AI for Abolition? A Participatory Design Approach
Carolyn Wang, Avriel Epps, Taylor Ferrari, Ra Ames
TL;DR
This paper addresses how AI, specifically large language models, can be aligned with abolitionist goals by engaging TJ/RJ practitioners in a participatory design process. It outlines a methodology grounded in participatory action research to co-create an evaluation framework and identify practical AI use cases that support restorative and transformative justice without reproducing oppressive power dynamics.
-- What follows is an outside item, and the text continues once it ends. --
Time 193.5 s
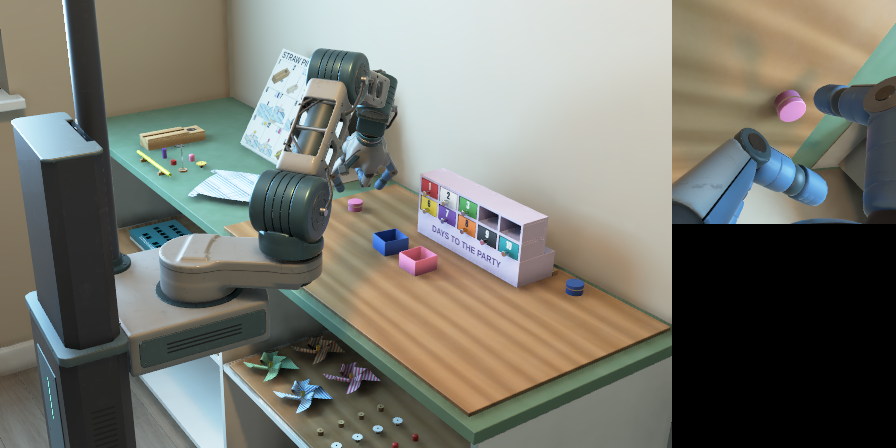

The authors propose a value-reflective evaluation scheme and a constitution-like set of principles to assess LLM outputs, coupled with a plan to test resource-efficient models and gather practitioner-derived prompts. The work contributes a concrete process for value-aligned AI design in marginalized communities and outlines concrete next steps, including data collection, prompt engineering, and expert-in-the-loop annotation. Overall, the approach aims to democratize AI development, highlight data stewardship, and foreground abolitionist praxis in AI research and deployment.
Abstract
The abolitionist community faces challenges from both the carceral state and oppressive technologies which, by empowering the ruling class who have the resources to develop artificial intelligence (AI), serve to entrench societal inequities even more deeply. This paper presents a case study in participatory design with transformative and restorative justice practitioners with the goal of designing an AI system to support their work. By co-designing an evaluation framework for large language models with the practitioners, we hope to push back against the exclusionary status quo of AI and extent AI's potentiality to a historically marginalized community.